Analytics and machine learning for finance, energy, and healthcare.
MS Data Science, UVA·Open to relocation
01 / About
About me.
Recently finished an MS in Data Science at UVA (4.0 GPA), after two
and a half years at the Virginia Retirement System and a quantitative
undergrad in math and economics, also at UVA.
Most of the work has been analytics. Dashboards, scoring models,
document automation, ETL. Some applied ML where it fit, including a
recent computer vision capstone at UVA's medical school. The contract
before VRS was in energy markets, working on generator data for
industrial price models.
Outside of work, mostly cars, cameras, friends, among other things. I waste money on a 50 year old sports car and Polaroid film, and occasionally a 24 Hours of Lemons team.
02 / Work
Where I worked.
2023 to 2025
Data Scientist
Virginia Retirement System · Richmond, VA
Applied NLP and LLM-based sentiment analysis to 10-K/Q filings, news, and FOMC communications, producing macro signals consumed by the investment team for quarterly outlook reporting.
Built an OCR + NLP document-processing pipeline for SEC ADV compliance, cutting quarterly manual review by ~50% and improving audit traceability.
Engineered SQL stored procedures and views supporting Treasury and Risk reporting.
Led cross-team process redesign and automation initiatives across Real Assets, Credit Strategies, Risk, Treasury, and external vendors (Snowflake, BarraOne), reducing end-to-end processing time by 30%+.

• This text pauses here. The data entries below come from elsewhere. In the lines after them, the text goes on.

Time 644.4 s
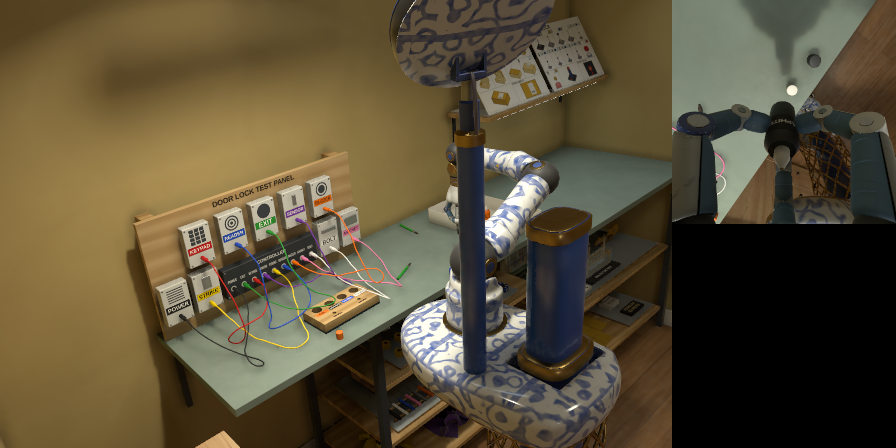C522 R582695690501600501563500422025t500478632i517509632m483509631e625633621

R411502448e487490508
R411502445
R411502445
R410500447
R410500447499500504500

Partnered with Equity, Risk, and Treasury stakeholders to ship Tableau, Streamlit, and Excel/VBA tools, including a cash-visibility dashboard that surfaced previously unrecognized free cash for the Treasury team.
Developed and maintained Python- and MATLAB-based factor scoring models and automated ETL pipelines, including exploratory data analysis on structured and document-based data such as PDF and XML, improving data integrity and reducing manual upkeep.
2022 (contract)
Data Analyst
Tabors Caramanis Rudkevich · Energy markets consultancy
Processed 5M+ records of generator production data to derive operational parameters (min output, min up/down times, ramp constraints) feeding industrial price models and trading simulations.
Built scraping and ingestion pipelines across 10+ facilities, adding 200k+ historical data points and correcting previously misreported entries.
Developed anomaly detection logic to automatically flag forced outages and equipment downtime, reducing manual review.
2018 to 2022
Earlier analytics work
Various organizations · Part-time & project-based
Time-series forecasting (ARIMA), anomaly detection, and visualization on operational datasets including municipal waste collection and athletic-performance data, supporting investigative analysis and policy evaluation.
03 / Projects
Project work.
Surgical instrument recognition
UVA School of Medicine · Capstone
Computer vision models (YOLO11, OpenCV) trained for segmentation and
identification of over two dozen surgical cart instruments and
equipment from hours of video, cross-referenced against surgeon
preference cards to quantify utilization and identify waste-reduction
opportunities. Capstone for the PeriOp Green academic lab at the UVA
School of Medicine.
Source materials are not publicly distributed at the lab’s
preference. High-level summary available on request.
YOLO11 instrument detection. Capstone demo.
LLM fine-tuning, published on Hugging Face
Personal · Open-source
Fine-tuned an open-weights 8B base model with PEFT/AdaLoRA for a headline classification. Published model card, evaluation methodology, and results on Hugging Face
alongside reproducible training code.